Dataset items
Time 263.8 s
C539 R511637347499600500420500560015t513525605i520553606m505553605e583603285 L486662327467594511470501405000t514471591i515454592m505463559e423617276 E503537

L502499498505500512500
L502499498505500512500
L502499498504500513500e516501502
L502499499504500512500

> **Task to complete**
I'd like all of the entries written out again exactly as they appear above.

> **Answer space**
Time 263.8 s
C539 R511637347499600500420500560015t513525605i520553606m505553605e583603285 L486662327467594511470501405000t514471591i515454592m505463559e423617276 E503537

L502499498505500512500
L502499498505500512500
L502499498504500513500e516501502
L502499499504500512500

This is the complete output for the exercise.